Ich werde immer wieder gefragt, welche politische Einstellung ich habe und warum. Gemeinhin vermeide ich das Wort „liberal“ am Anfang eher, vor Allem aufgrund seiner mittlerweile eher negativen Konnotation. Häufige nutze ich daher lieber diese Formulierung:

„Geh‘ mir nicht auf die Eier und wir werden die besten Freunde.“

Das ist, etwas zugespitzt, letztlich das grundlegende liberale Credo. Es beinhaltet die Selbstverantwortlichkeit, Privatsphäre und jegliche Individualrechte. Interessanterweise können viele meiner Gesprächspartner dieser Aussage zustimmen – sobald ich jedoch dazusage, dass ich liberal bin, sind sie überrascht, weil für sie Liberalismus etwas zutiefst Antisoziales und Gesellschaftsschädigendes ist.

An dieser Stelle ist es dann immer sehr hilfreich, wenn ich ihnen meinen eigenen politischen Werdegang näher erläutere.

Wir alle waren früher etwas Anderes.

„Wer mit 20 kein Kommunist ist, besitzt kein Herz – wer mit 40 immer noch Kommunist ist, keinen Verstand.“

So abgedroschen diese Floskel mittlerweile auch sein mag – so zutreffend ist sie jedoch auch.

Man nennt es wohl Ironie der Geschichte, dass Linke und Rechte letztlich gegen einen gemeinsamen Feind kämpfen – wenn auch aus unterschiedlichen Motiven heraus.

Ich für meinen Teil sehe darin einen hervorragenden Indikator, dass man genau dann auf dem richtigen Weg ist, wenn das eigene Handeln Linke wie Rechte anpisst. Deshalb mag uns Liberale auch niemand – weil wir keinerlei Kollektive befürworten, weil wir den Menschen eigene Entscheidungen zugestehen und sie so wenig wie möglich bevormunden möchten. Der Liberale sitzt immer zwischen den Stühlen – er kann es naturgemäß niemandem rechtmachen. Er maßt sich nicht an, die besten Ideen für alle Menschen zu haben, weil er genau weiß, wie unterschiedlich die Menschen sind und dass ein jeder variierende Bedürfnisse und Vorstellungen hat. Einen Masterplan, der Glück für alle verspricht, kann der Liberale nicht liefern – dessen ist er sich bewusst – und genau deshalb bleibt er auch unbequem und wird nicht in absehbarer Zeit die Anerkennung bekommen, die er verdient. Er will nicht führen – aber er will ebenso wenig folgen. Er will den Menschen die Freiheit geben, selbst zu entscheiden, was sie glücklich macht – aber ihnen ebenso die Möglichkeit geben, Fehler zu machen, zu scheitern – um daraus zu lernen und zu wachsen.
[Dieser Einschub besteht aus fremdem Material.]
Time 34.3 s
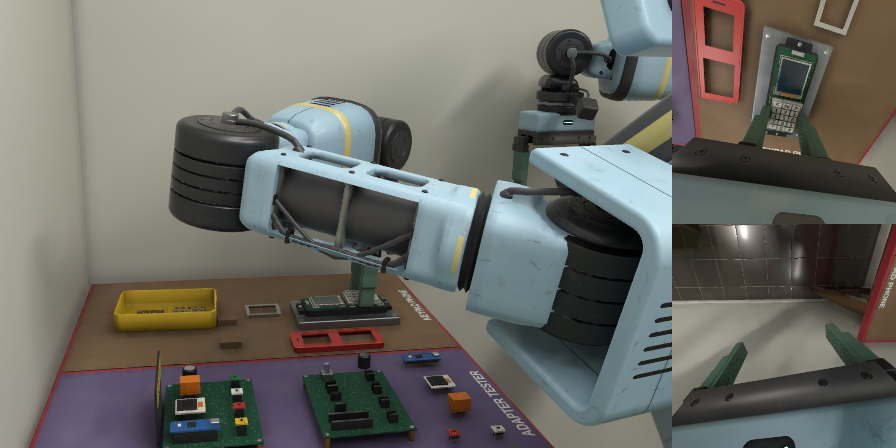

Der Liberale will, dass der Mensch für sich selbst Verantwortung übernimmt – einen goldenen Käfig lehnt er rigoros ab.

Diese Prinzipien sind unattraktiv. Sie sind anstrengend und bieten keine einfachen Lösungen für komplexe Probleme an.

Dazu muß ich nur anmerken, daß sich der Mensch der aus seinen Fehlern nicht lernt, der sich statt zu wachsen unbelehrbar gibt, und trotz aller Gegenargumente auf seinem Standpunkt beharrt, für den Liberalen als Geschprächspartner disqualifiziert. Denn sobald der Bereich des Faktischen verlassen ist, bewegt man sich zurück in die Regionen der Ideologie, aus deren Verirrungen der Liberale den Menschen ja den Weg zeigen will. Von Standpunkten abzurücken die nicht der Realität ensprechen, ist genau die Verantwortung, die der Mensch der sich von Ideologien freigemacht hat übernimmt.